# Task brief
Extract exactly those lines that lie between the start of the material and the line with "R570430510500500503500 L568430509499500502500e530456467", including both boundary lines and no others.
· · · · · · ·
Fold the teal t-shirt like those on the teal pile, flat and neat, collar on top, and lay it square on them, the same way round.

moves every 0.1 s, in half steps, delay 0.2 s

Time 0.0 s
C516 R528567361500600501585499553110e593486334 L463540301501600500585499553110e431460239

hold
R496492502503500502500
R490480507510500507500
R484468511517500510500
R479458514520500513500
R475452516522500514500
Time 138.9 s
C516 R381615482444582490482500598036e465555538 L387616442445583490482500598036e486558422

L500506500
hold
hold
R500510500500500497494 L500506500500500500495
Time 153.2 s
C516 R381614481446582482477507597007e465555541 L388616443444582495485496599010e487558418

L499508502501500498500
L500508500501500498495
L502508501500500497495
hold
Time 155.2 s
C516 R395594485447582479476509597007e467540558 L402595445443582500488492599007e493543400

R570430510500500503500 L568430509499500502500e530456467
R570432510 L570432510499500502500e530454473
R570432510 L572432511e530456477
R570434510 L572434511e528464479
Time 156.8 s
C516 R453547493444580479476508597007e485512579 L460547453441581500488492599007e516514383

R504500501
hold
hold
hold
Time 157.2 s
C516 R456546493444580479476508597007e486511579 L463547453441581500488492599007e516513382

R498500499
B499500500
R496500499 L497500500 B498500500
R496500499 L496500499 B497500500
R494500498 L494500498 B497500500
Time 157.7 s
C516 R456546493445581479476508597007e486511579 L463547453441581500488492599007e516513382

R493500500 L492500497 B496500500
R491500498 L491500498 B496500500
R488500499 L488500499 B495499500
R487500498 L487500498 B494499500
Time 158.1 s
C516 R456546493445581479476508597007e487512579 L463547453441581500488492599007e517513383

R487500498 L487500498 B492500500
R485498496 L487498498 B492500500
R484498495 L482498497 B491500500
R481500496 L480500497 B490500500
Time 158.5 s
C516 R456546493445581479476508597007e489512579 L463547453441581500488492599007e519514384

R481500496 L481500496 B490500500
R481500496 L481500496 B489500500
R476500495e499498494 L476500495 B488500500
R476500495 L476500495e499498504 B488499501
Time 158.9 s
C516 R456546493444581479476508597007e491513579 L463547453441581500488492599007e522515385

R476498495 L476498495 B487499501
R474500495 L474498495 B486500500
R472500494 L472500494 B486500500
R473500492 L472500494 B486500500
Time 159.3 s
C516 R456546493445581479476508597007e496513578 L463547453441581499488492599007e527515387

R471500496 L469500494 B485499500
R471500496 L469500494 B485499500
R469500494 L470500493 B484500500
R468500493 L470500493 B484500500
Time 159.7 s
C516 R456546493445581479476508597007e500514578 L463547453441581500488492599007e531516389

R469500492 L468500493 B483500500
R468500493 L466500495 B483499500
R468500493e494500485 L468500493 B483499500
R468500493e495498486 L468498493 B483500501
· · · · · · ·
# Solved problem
Fold the teal t-shirt like those on the teal pile, flat and neat, collar on top, and lay it square on them, the same way round.

moves every 0.1 s, in half steps, delay 0.2 s

Time 0.0 s
C516 R528567361500600501585499553110e593486334 L463540301501600500585499553110e431460239

hold
R496492502503500502500
R490480507510500507500
R484468511517500510500
R479458514520500513500
R475452516522500514500
Time 138.9 s
C516 R381615482444582490482500598036e465555538 L387616442445583490482500598036e486558422

L500506500
hold
hold
R500510500500500497494 L500506500500500500495
Time 153.2 s
C516 R381614481446582482477507597007e465555541 L388616443444582495485496599010e487558418

L499508502501500498500
L500508500501500498495
L502508501500500497495
hold
Time 155.2 s
C516 R395594485447582479476509597007e467540558 L402595445443582500488492599007e493543400

R570430510500500503500 L568430509499500502500e530456467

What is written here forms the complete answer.